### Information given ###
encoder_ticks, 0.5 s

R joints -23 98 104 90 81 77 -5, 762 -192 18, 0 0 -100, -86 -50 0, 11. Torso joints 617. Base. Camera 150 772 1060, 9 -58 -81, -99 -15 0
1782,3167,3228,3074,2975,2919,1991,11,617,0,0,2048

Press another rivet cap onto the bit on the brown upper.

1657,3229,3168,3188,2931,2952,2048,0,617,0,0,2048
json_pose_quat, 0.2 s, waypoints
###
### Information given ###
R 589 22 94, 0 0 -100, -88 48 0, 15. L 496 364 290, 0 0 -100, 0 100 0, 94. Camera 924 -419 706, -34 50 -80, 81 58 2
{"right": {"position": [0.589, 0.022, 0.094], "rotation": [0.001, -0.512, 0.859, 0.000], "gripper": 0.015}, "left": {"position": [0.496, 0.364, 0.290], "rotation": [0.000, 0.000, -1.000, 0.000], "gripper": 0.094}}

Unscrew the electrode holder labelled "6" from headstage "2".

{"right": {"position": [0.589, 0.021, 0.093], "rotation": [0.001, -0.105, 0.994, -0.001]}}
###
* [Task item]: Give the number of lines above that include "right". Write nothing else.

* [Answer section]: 2